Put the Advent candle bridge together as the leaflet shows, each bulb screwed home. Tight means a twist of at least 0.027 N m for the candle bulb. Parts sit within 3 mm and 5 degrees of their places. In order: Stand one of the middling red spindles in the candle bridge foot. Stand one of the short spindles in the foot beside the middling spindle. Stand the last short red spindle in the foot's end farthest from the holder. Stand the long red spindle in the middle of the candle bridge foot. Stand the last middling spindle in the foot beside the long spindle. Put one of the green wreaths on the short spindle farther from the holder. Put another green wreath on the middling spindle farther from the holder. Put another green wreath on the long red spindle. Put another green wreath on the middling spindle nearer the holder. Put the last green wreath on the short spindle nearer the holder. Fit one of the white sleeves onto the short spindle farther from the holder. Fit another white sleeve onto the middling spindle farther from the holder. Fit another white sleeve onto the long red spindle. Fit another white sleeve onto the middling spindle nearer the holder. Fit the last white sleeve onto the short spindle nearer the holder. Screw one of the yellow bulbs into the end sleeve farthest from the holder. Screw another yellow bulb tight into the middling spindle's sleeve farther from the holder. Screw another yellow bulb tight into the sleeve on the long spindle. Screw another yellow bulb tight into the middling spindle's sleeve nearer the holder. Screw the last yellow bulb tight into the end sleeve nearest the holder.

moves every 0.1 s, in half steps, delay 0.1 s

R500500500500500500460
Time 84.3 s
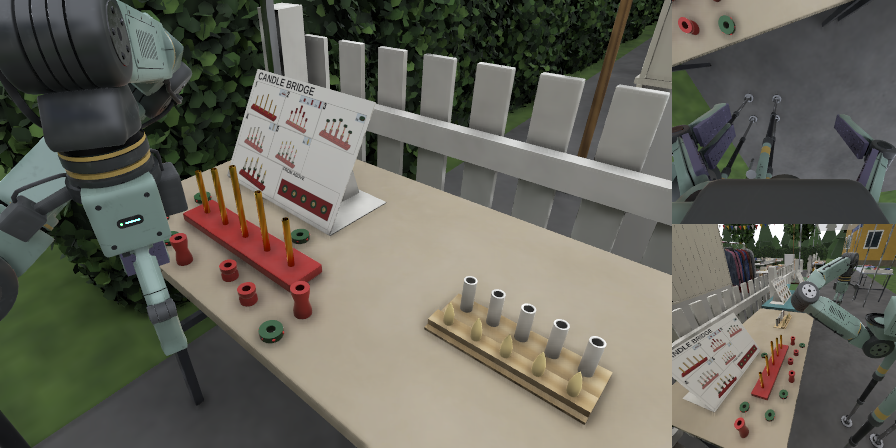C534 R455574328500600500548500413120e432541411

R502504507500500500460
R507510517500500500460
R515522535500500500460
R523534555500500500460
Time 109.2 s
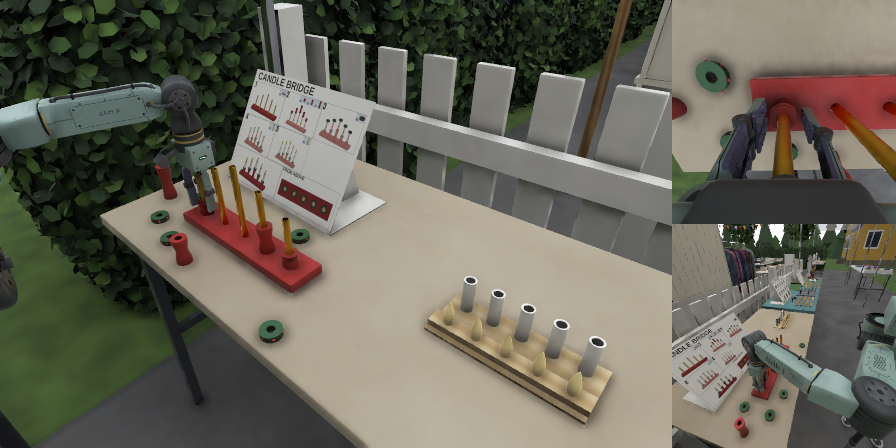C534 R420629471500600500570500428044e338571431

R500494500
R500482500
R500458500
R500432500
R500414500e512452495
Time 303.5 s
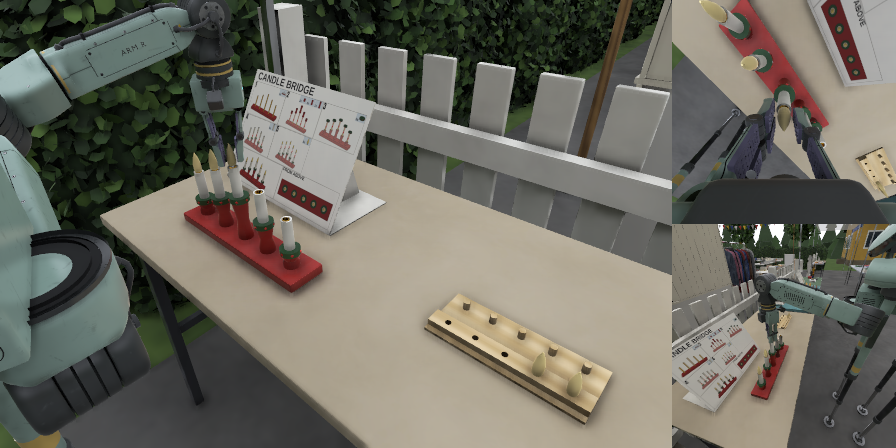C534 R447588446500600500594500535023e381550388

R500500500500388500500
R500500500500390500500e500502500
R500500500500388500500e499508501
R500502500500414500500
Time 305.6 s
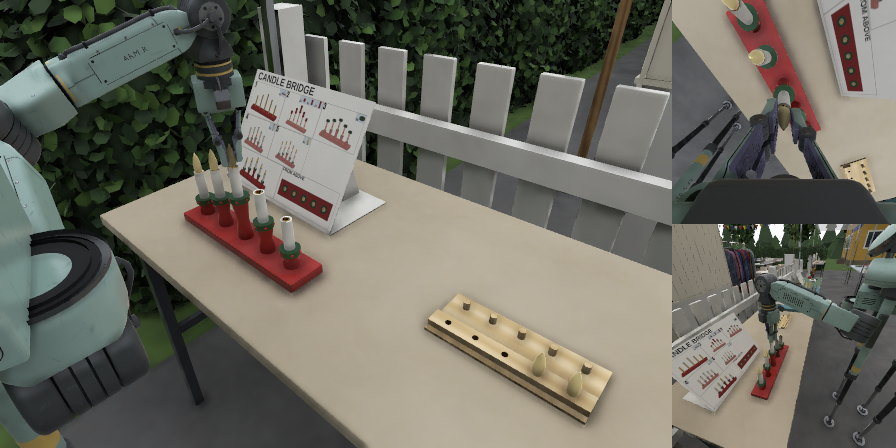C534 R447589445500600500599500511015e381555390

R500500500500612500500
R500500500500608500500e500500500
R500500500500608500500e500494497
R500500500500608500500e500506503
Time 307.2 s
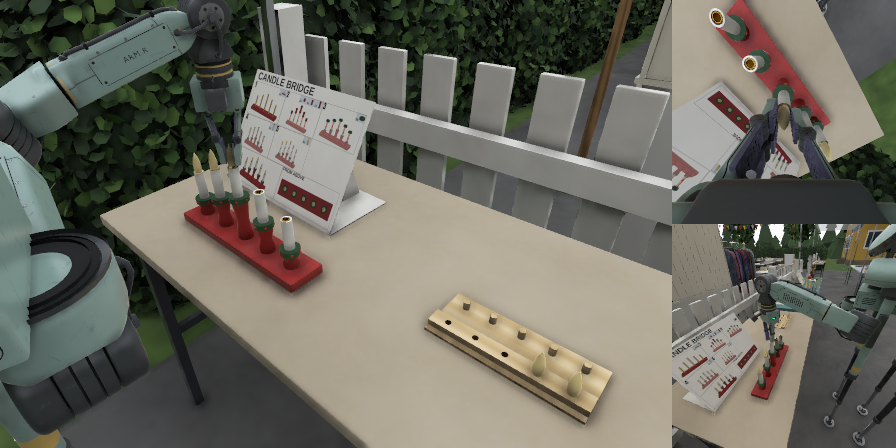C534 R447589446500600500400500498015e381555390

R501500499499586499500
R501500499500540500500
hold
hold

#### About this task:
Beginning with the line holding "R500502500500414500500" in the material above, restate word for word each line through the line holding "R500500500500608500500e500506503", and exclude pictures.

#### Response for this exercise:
R500502500500414500500
Time 305.6 s
C534 R447589445500600500599500511015e381555390

R500500500500612500500
R500500500500608500500e500500500
R500500500500608500500e500494497
R500500500500608500500e500506503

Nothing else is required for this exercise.